KBBAcehnews.com | Aceh Tenggara, – Merebaknya isu Mutasi jabatan terhadap eselon II dan III, serta jabatan Kepala Puskesmas dan Kepala Sekolah di kabupaten Aceh Tenggara Provinsi Aceh saat ini menjadi perbincangan hangat dikalangan masyarakat. Terkait merebaknya isu mutasi jabatan tersebut oknum Kepala Dinas Pengendalian Penduduk dan Keluarga Berencana (DPPKB) setempat diduga jarang sekali masuk ke kantor pada saat jam kerja.
Sopiyan selaku Koordinator Wilayah Aceh Lsm Kaliber angkat bicara, kepada kbbaceh.news Senin (29/12), dirinya sangat kecewa dengan oknum Kepala Dinas Pengendalian Penduduk dan Keluarga Berencana (DPPKB), bahwa oknum Kadis tersebut terendus selama ini jarang sekali masuk kantornya. Ujarnya
“Ya berdasarkan informasi kemudian langsung kami telusuri diduga oknum Kepala Dinas yang berinisial BD belakangan ini beliau tidak pernah masuk kantor saat jam dinas,
Kami sudah beberapa kali ke kantor dinas DPPKB Aceh Tenggara untuk konfirmasi/informasi beberapa item perkejaan, dan kegiatan lainnya, tapi kepala dinas terkait tidak pernah ada di kantor.
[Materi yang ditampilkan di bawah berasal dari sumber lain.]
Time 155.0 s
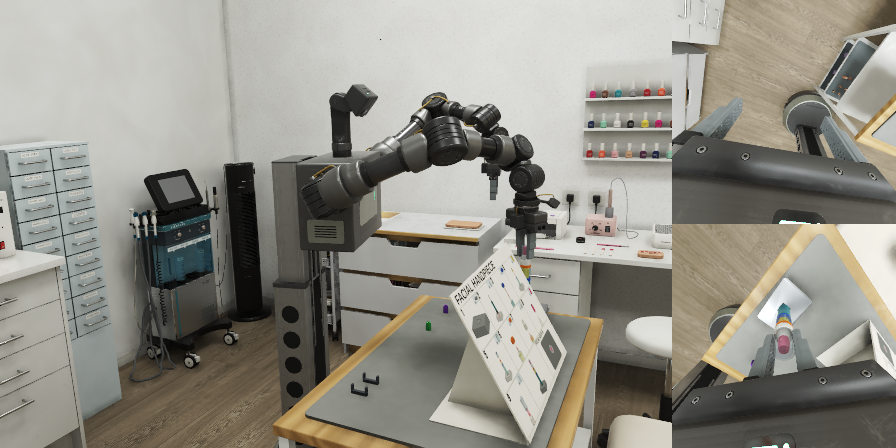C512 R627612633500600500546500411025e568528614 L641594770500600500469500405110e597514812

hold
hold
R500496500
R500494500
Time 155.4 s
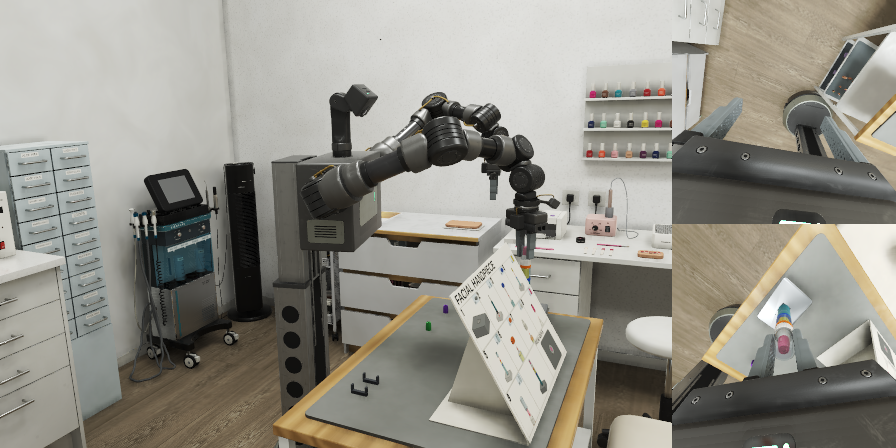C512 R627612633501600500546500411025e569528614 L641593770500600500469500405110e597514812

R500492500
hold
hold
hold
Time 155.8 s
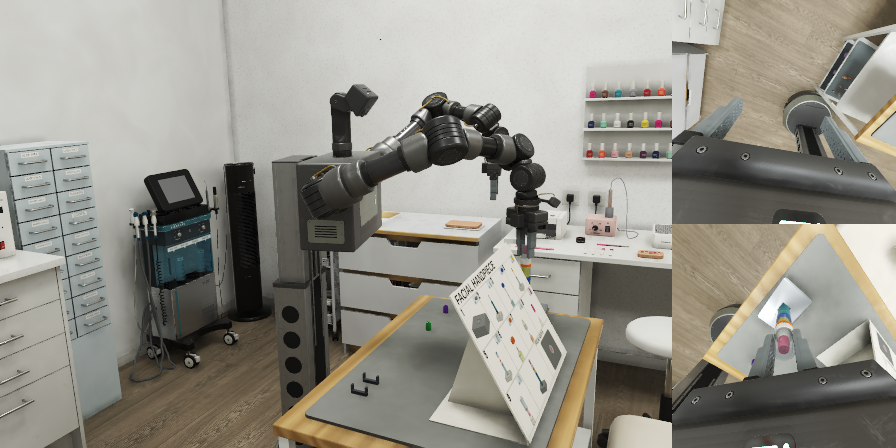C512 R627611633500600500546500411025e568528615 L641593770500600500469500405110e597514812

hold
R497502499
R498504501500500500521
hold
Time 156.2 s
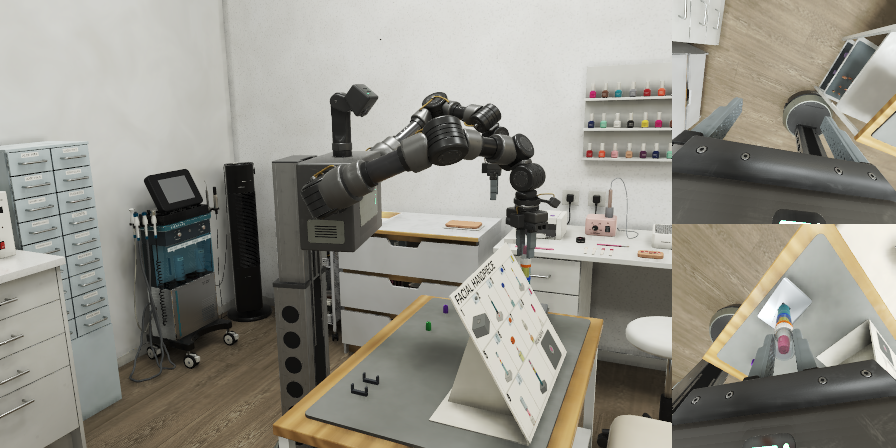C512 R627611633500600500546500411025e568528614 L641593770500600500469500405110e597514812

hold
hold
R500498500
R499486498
“Ada apa dengan Kepala Dinas DPPKB Aceh Tenggara, jarang sekali masuk kantornya. Kami sebagai pegiat Lsm susah kali kita mau menjumpainya, karena selama ini beliau diduga sering sekali tidak masuk Kekantor di saat jam dinas. Begitu beberapa pegawai nya di jumpai , mereka menyebutnya oknum Kadis sering ke Banda Aceh. Sebut beberapa oknum pegawai DPPKB setempat.
Selanjutnya, terkait oknum Kadis tersebut jarang sekali masuk kantornya, kbbaceh.news pada Senin (29/12) beberapa kali menghubungi Budi Afrizal SKM, MKES, lewat sambungan telepon WhatsApp nya, bahkan pesan yang disampaikan lewat WhatsApp oknum Kadis tersebut enggan memberikan penjelasan.
“Namun informasi yang berkembang yang didapat kbbaceh.news bahwa oknum Kadis DPPKB setempat saat ini sedang ke Banda Aceh, untuk melakukan lobi-lobi jabatan di Provinsi Aceh lantaran menurut informasi beliau saat pelaksanaan Pilkada serentak tahun 2024 yang lalu, diduga beliau berseberangan dengan Bupati Agara terpilih saat ini.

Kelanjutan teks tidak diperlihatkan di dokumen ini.